Fleet Mortgages has returned to the mortgage market three months after pulling out over a funding issue.
The buy-to-let lender has secured a long-term funding deal which should see Fleet complete over £1bn in new lending.
Fleet is offering new products across its three core areas – standard, limited company, and HMO/multi-unit blocks (MUB) – with rates starting from 2.69% and a rental calculation of 125% at 5.5% for all taxpayers.
Bob Young (pictured), chief executive at Fleet Mortgages, said: “Ideally, we would liked to have returned to the market sooner but what this process has shown is that there are a growing number of funders who value the quality of the Fleet Mortgages’ proposition and want to work with us over the long-term.
“Exploring these potential options was a no-brainer for the business and we hope to announce further good news in this area very soon.
“We appreciate the patience of all our intermediary partners over the last few months while we have concluded these new funding arrangements, and believe this is a range of products, with enhanced criteria, that will work well for all those with buy-to-let clients.”
Product highlights of the new range include free and discounted valuation products for standard and limited company borrowers available up to 75% LTV. The range includes a 5-year fixed pay rate product at 3.59% with an ICR of 125% at the initial rate.
Free valuations are available for properties valued up to £500,000 on selected standard and limited company 2 and 5-year products, while a discounted valuation fee scale is available for property valued greater than £500,000.
Rates on 2-year products for standard and limited company borrowers start at 2.69% to 75% LTV, 3.09% to 65% LTV and 3.19% to 75% LTV for HMO/MUB borrowers.
Rates on 5-year products for standard borrowers start at 3.39% to 75% LTV, 3.49% for limited company borrowers to 75% LTV, and 3.49% for HMO/MUB borrowers.
Stepped early repayment charges (ERCs) have been introduced across the entire range.
New business submitted from 9 April will qualify for product transfers at expiry of the initial fixed rate period.
Young added: “We are obviously very pleased to be announcing this new product range today, which not only comes with some highly-competitive pricing, but a number of new criteria enhancements that we know will go down well with advisers and their clients.
“Whilst preparing for our return we took time to listen to a broad range of feedback from our intermediary partners which, coupled with this new funding arrangement, has allowed us to introduce options such as product transfers for new borrowers and a new free standard valuation option on certain products.”
Fleet has also introduced a number of enhancements, following feedback from its intermediary partners.
Portfolio lending has been increased up to £4m, with up to 75% LTV available on lending up to £2m, and 65% LTV on lending between £2m and £4m.
With HMO lending, applicants now need two years’ landlord experience.
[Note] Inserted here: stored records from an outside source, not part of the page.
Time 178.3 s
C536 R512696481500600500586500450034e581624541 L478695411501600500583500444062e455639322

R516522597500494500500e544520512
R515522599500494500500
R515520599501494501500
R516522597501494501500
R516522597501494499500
This was previously three years if they were a landlord of a non-HMO property.
For local authority properties outside London and South East, the minimum valuation is now £75,000, down from £100,000.
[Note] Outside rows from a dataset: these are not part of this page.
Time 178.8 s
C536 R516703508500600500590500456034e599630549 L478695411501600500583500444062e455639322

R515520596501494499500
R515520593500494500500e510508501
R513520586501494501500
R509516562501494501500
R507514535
Assured shorthold tenancies are now accepted up to 36 months, rather than the previous 24 months. All tenancy agreements over 12 months in length must have the standard UK Finance break clause.
Capital-raising for inheritance tax and capital gains tax will now be considered.
Newly-converted freehold properties which have been converted into flats now qualify for loans up to 70% LTV, up from 60%.
Pay rate rental calculations for individual and limited company products now stand at 125% at the initial rate, down from 135%.
Steve Cox, distribution director of Fleet Mortgages, added: “Essentially, for Fleet Mortgages, 2019 starts here.
“What we have tried to do over the last few months is listen to all stakeholders and deliver a range which is not only highly-competitive, but fits the ‘specialist buy-to-let’ brief that many advisers are working too.
“Our new limited edition range continues to offer product options across standard, limited company and HMO/MUB areas and we have utilised our specialist knowledge and experience to change our criteria in a number of ways to help advisers provide the necessary solutions for their clients.
“We are ready and waiting to deal with advisers’ buy-to-let clients and hope this range, and its criteria hits the spot for what we believe is a sustainable and vitally important part of the mortgage market.”